AI Case Study

Google's cocktail party effect uniquely identifies and focuses on an individual's voice while watching a video of people talking in a crowded room

Google Research created models that could separate speech in a crowded room. They created a deep neural network system based on ensembles, convolutional neural networks and bidirectional LSTMs models. They trained it on 2000 hours of video clips of a single person visible to the camera and talking with no background interference. They were able to accurately separate speech and this could lead to applications in speech enhancement and recognition in videos along with improved hearing aids.

Industry

Technology

Internet Services Consumer

Project Overview

Google developed "a deep network-based model that incorporates both visual and auditory signals to solve this task. The visual features are used to 'focus' the audio on desired speakers in a scene and to improve the speech separation quality. To train our joint audio-visual model, we introduce AVSpeech, a new dataset comprised of thousands of hours of video segments from the Web. We demonstrate the applicability of our method to classic speech separation tasks, as well as real-world scenarios involving heated interviews, noisy bars, and screaming children, only requiring the user to specify the face of the person in the video whose speech they want to isolate.

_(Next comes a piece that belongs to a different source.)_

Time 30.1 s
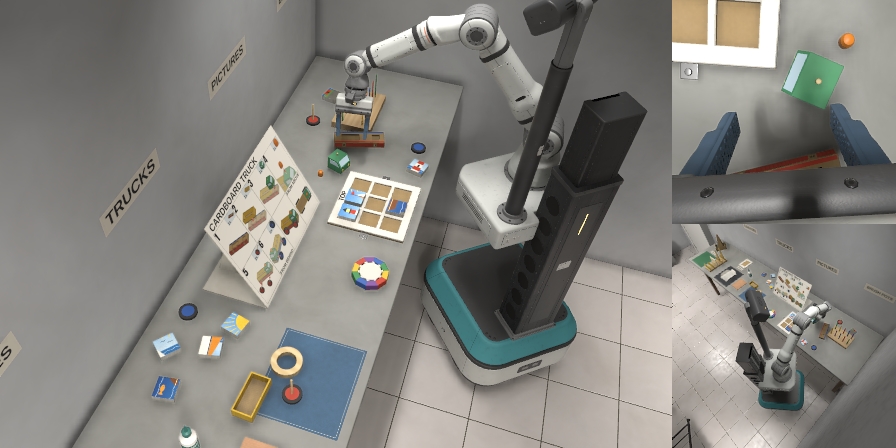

"Our method works on ordinary videos with a single audio track, and all that is required from the user is to select the face of the person in the video they want to hear, or to have such a person be selected algorithmically based on context. We believe this capability can have a wide range of applications, from speech enhancement and recognition in videos, through video conferencing, to improved hearing aids, especially in situations where there are multiple people speaking.

Reported Results

Google claims "clear advantage over state-of-the-art audio-only speech separation in cases of mixed speech. In addition, our model, which is speaker-independent (trained once, applicable to any speaker), produces better results than recent audio-visual speech separation methods that are speaker-dependent (require training a separate model for each speaker of interest)."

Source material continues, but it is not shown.